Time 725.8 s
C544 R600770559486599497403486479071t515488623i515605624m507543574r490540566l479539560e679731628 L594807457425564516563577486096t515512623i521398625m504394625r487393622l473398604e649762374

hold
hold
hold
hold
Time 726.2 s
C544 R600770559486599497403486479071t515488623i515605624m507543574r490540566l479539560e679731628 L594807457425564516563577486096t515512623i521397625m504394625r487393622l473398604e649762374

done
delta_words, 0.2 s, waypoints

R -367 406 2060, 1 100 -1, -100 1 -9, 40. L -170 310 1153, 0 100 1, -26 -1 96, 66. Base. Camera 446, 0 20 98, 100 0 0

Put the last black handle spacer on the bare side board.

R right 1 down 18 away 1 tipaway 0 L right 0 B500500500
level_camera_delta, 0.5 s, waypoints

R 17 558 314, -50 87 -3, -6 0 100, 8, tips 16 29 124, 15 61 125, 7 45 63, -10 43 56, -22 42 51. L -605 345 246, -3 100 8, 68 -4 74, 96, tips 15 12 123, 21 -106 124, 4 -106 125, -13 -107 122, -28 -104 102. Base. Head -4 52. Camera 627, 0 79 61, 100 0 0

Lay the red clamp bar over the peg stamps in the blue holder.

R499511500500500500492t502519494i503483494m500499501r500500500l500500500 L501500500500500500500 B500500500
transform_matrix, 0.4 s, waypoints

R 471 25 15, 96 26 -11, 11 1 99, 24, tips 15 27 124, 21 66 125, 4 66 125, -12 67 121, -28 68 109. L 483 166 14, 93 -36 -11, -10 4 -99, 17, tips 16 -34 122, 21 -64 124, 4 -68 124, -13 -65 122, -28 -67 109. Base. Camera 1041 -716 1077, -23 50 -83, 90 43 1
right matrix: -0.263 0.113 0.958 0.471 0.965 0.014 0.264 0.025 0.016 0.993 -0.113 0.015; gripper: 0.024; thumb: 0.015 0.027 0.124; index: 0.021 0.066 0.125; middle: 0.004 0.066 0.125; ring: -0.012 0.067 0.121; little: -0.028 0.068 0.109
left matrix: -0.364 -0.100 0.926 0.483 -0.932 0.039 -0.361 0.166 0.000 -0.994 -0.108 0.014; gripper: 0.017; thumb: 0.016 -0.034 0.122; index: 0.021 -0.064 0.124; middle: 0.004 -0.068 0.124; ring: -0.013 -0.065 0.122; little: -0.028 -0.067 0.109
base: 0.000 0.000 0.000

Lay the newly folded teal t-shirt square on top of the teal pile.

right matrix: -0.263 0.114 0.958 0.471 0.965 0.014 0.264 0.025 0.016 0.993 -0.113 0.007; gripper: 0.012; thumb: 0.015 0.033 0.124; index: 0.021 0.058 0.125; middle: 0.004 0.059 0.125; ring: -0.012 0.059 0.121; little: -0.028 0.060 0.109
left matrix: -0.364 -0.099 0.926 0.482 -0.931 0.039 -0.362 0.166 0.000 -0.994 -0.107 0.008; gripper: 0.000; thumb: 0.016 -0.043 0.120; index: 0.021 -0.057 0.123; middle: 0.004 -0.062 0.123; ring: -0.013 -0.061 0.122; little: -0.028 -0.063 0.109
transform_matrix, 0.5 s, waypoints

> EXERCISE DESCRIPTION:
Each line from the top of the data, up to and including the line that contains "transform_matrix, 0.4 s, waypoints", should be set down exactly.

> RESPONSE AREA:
Time 725.8 s
C544 R600770559486599497403486479071t515488623i515605624m507543574r490540566l479539560e679731628 L594807457425564516563577486096t515512623i521398625m504394625r487393622l473398604e649762374

hold
hold
hold
hold
Time 726.2 s
C544 R600770559486599497403486479071t515488623i515605624m507543574r490540566l479539560e679731628 L594807457425564516563577486096t515512623i521397625m504394625r487393622l473398604e649762374

done
delta_words, 0.2 s, waypoints

R -367 406 2060, 1 100 -1, -100 1 -9, 40. L -170 310 1153, 0 100 1, -26 -1 96, 66. Base. Camera 446, 0 20 98, 100 0 0

Put the last black handle spacer on the bare side board.

R right 1 down 18 away 1 tipaway 0 L right 0 B500500500
level_camera_delta, 0.5 s, waypoints

R 17 558 314, -50 87 -3, -6 0 100, 8, tips 16 29 124, 15 61 125, 7 45 63, -10 43 56, -22 42 51. L -605 345 246, -3 100 8, 68 -4 74, 96, tips 15 12 123, 21 -106 124, 4 -106 125, -13 -107 122, -28 -104 102. Base. Head -4 52. Camera 627, 0 79 61, 100 0 0

Lay the red clamp bar over the peg stamps in the blue holder.

R499511500500500500492t502519494i503483494m500499501r500500500l500500500 L501500500500500500500 B500500500
transform_matrix, 0.4 s, waypoints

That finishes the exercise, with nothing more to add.